Court decision forbids restart

As of 16 April 2015, the Takahama reactors were ordered to remain offline by a Japanese court, which cited continued safety concerns. The Fukui District Court rejected a "stay" on its original ruling that, despite approval to restart the plants from Japan's governmental Nuclear Regulation Authority (an agency formed in 2012,) approval guidelines issued by the agency were "lacking in rationality" and "too loose." The Fukui Court issued a similar injunction against the restart of Oi units 3&4 in May, 2014. Former Tokyo high court judge and current Chou Law School Professor Jun Masuda criticized Fukui Judge Hideaki Higuchi, who headed the court panel, “It seems the judge has already had the idea of demanding absolute safety from the beginning. Judges are not experts on nuclear power plants, so it is imperative that they humbly pay attention to scientific knowledge. I doubt the presiding judge took that into consideration.” Japan News (Yomiuri Shimbun) also criticized the Fukui decision, “We have no choice but to call it an irrational decision,” and, “Such a stance seeking zero risk is unrealistic.” An appeal by Kansai Electric Company was rejected by the same court in May, 2015.[4][5]

Restarting

Unit 3 was restarted on 29 January 2016.[6]

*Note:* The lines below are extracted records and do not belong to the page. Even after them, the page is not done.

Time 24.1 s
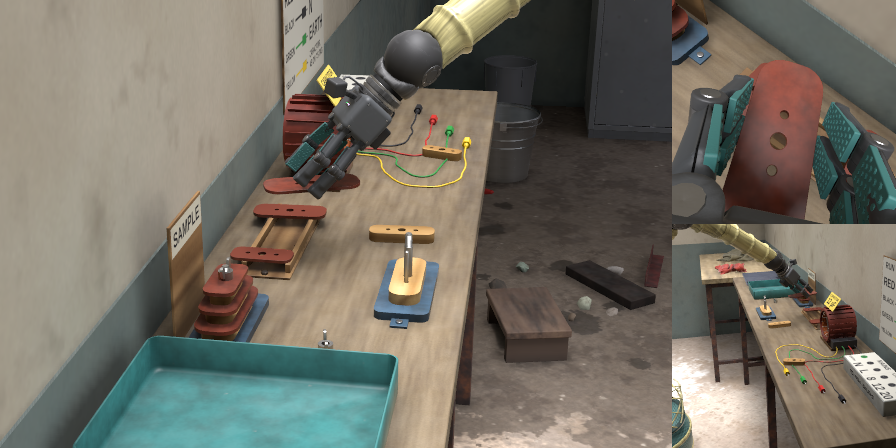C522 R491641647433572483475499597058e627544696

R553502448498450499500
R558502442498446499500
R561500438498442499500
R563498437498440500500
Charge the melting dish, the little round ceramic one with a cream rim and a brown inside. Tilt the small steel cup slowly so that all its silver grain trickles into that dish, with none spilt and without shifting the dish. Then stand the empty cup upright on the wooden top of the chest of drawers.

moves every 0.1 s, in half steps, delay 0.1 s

Reactor No. 4 started leaking at the Takahama plant in February the 21st. Kansai Electric Power stated that about 34 liters of radioactive water have escaped the plant’s reactor No. 4. The official said the alarm went off as soon as water was injected into a pipe connecting to the reactor’s first cooling system the same day. An eight-liter pool was discovered, but traces of the contaminated water across the floor indicated a total of 34 liters had managed to spill. This amounted to about 64,000 becquerels of radioactive waste. [7]

Unit 4 was restarted on 27 February 2016.[8]

Failure of Unit 4

On 29 February 2016, after three days of operation, Unit 4 shut down one second after it started generating power.[9] The cause was stated to be a "main transformer/generator internal failure."[10]

Court injunction halts Units 3 and 4

On 9 March 2016, the Otsu district court in Shiga prefecture issued an injunction to halt operation of Unit 3 and Unit 4, citing the concerns of local residents. Unit 3 is to begin shutdown operations at 10:00 AM on 10 March 2016 and be completed within 12 hours. Unit 4, which had been shut down in February due to an internal failure, will not be restarted as a result of the injunction.[11][12]